StrainChoosr examines phylogenetic trees and will give you the X strains that represent the most diversity within your tree. Given today’s deluge of sequencing data, picking strains to do more detailed analysis on can be difficult. Using this tool ensures you’ll have the maximum amount of diversity possible in your scaled down set of sequences. The algorithm behind it is described in Pardi2005 and Steel2005 so please be sure to cite them if you use StrainChoosr.

Installation

StrainChoosr lives on PyPi, so you can install via pip/pip3:

pip install strainchoosr

Alternatively, you can install the latest version from git. Note that there may be breaking changes pushed to the repository, so this isn’t necessarily advised.

pip install git+https://github.com/OLC-Bioinformatics/StrainChoosr.git

Quickstart

To use StrainChoosr, all you need is a newick-formatted tree file. To pick the 5 most diverse strains from a tree, type the following on the command line:

strainchoosr --treefile /path/to/tree.nwk --number 5

This will print the names of the 5 most diverse strains in your tree to the terminal, as well as create a file called strainchoosr_output.html in your current working directory that lets you visualize the output in any web browser.

To do the same within python:

from strainchoosr import strainchoosr
strainchoosr.run_strainchoosr(treefile='/path/to/tree.nwk', number_representatives=[5])

In addition to printing the strains to terminal, run_strainchoosr will return a dictionary where keys are the number of representatives and values are lists of the strains selected for that number of representatives.

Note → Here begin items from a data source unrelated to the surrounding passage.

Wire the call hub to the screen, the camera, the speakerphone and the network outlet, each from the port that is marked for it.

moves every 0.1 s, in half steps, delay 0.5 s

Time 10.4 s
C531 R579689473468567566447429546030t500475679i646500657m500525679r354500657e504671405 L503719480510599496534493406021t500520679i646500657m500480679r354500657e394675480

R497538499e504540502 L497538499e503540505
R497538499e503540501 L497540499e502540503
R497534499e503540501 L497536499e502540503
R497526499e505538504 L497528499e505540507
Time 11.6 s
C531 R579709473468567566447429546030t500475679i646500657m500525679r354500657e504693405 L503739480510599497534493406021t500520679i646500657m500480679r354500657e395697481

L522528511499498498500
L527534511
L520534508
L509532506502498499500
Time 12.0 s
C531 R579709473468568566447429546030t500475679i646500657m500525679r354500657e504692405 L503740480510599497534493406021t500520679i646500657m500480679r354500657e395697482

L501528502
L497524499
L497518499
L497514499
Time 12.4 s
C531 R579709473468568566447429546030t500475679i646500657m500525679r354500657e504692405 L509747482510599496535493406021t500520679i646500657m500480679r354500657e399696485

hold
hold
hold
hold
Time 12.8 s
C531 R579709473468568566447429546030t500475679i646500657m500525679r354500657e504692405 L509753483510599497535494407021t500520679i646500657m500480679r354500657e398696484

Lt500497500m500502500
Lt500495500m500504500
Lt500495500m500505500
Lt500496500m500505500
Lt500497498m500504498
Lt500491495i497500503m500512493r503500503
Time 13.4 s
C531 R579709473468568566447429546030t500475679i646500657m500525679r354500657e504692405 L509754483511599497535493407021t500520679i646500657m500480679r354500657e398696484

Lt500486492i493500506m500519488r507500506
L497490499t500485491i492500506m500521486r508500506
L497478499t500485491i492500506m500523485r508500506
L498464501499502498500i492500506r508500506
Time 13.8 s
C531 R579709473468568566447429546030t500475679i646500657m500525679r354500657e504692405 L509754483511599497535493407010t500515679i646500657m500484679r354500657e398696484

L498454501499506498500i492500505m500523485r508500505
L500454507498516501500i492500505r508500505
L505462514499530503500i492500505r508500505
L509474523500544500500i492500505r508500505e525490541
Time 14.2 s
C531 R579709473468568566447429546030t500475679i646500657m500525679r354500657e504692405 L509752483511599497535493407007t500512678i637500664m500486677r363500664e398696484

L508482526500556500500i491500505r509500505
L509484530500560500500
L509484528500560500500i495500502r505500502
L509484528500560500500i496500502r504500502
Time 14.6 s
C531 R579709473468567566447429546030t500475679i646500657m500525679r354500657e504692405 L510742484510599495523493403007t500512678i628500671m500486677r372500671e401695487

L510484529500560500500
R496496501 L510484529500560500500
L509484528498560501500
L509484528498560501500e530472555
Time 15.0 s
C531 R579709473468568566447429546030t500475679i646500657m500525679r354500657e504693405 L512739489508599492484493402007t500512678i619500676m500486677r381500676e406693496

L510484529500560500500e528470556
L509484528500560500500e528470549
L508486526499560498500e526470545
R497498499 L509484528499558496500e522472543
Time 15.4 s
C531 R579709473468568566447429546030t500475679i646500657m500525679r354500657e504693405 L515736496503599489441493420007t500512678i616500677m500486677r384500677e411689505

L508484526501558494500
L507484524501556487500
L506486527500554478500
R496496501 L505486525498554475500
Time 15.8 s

Alternatively, if all you want to get is the list of strains and not generated html reports:

from strainchoosr import strainchoosr
import ete3
tree = ete3.Tree('path/to/treefile.nwk')
diverse_strains = strainchoosr.pd_greedy(tree=tree, number_tips=5, starting_strains=[])

This will get you a list of ete3.TreeNode objects that represent the 5 most diverse possible strains. You can then use strainchoosr.get_leaf_names_from_nodes(diverse_strains) to get a list of names.

Complete documentation on the strainchoosr API can be found at https://strainchoosr.readthedocs.io/api.html.

Issues and Pull Requests

If you have any problems or want a feature implemented, please feel free to open an issue. Similarly, if you want to add a feature or otherwise improve things, feel free to open a pull request.